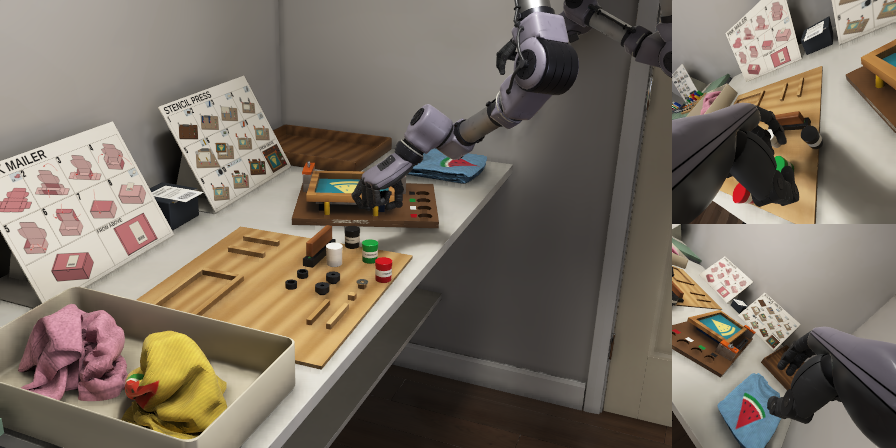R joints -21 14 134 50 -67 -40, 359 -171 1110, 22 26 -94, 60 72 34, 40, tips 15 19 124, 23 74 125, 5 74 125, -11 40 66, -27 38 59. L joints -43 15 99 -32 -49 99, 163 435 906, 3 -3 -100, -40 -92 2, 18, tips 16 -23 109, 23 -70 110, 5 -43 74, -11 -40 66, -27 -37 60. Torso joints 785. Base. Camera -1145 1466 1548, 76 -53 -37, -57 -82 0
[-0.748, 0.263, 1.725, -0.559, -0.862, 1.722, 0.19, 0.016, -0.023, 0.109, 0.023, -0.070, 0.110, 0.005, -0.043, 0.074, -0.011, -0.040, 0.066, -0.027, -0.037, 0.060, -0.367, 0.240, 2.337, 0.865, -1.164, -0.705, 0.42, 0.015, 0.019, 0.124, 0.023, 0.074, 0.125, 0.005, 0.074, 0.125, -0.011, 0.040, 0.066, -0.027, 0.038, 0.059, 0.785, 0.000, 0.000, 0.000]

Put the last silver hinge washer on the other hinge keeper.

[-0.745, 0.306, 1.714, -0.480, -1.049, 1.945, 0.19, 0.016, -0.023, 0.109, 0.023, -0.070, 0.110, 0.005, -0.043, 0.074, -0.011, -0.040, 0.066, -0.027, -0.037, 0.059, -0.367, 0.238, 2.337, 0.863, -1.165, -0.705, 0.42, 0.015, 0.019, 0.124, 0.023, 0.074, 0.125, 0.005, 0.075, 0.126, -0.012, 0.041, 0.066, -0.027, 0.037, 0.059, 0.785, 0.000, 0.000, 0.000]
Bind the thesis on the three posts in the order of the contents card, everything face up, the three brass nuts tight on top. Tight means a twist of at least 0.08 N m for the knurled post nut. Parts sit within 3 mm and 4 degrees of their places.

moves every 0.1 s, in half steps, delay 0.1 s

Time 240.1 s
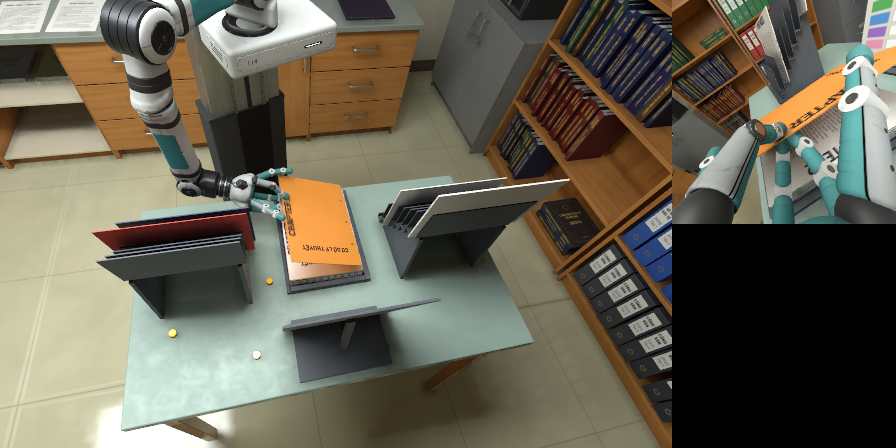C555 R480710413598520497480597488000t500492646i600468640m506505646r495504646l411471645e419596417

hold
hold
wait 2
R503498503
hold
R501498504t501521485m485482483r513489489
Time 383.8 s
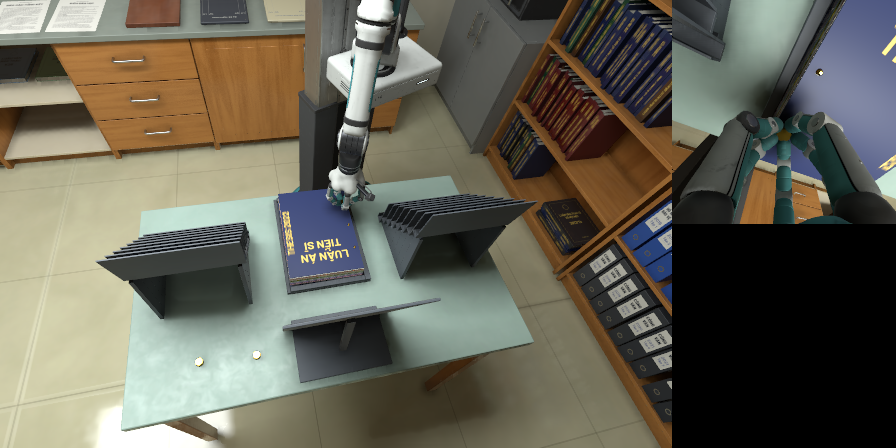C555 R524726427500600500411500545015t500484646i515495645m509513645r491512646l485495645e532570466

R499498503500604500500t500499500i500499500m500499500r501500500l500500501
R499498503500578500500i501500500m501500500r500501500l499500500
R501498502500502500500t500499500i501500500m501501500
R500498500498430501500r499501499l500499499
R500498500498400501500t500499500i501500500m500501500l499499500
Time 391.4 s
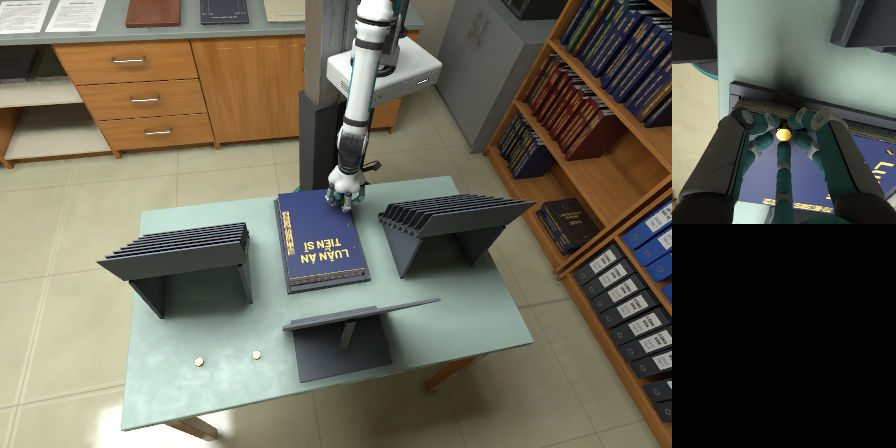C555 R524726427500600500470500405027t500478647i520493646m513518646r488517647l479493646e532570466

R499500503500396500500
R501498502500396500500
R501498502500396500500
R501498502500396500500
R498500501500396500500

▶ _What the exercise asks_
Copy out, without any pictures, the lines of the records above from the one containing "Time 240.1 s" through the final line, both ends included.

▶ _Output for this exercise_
Time 240.1 s
C555 R480710413598520497480597488000t500492646i600468640m506505646r495504646l411471645e419596417

hold
hold
wait 2
R503498503
hold
R501498504t501521485m485482483r513489489
Time 383.8 s
C555 R524726427500600500411500545015t500484646i515495645m509513645r491512646l485495645e532570466

R499498503500604500500t500499500i500499500m500499500r501500500l500500501
R499498503500578500500i501500500m501500500r500501500l499500500
R501498502500502500500t500499500i501500500m501501500
R500498500498430501500r499501499l500499499
R500498500498400501500t500499500i501500500m500501500l499499500
Time 391.4 s
C555 R524726427500600500470500405027t500478647i520493646m513518646r488517647l479493646e532570466

R499500503500396500500
R501498502500396500500
R501498502500396500500
R501498502500396500500
R498500501500396500500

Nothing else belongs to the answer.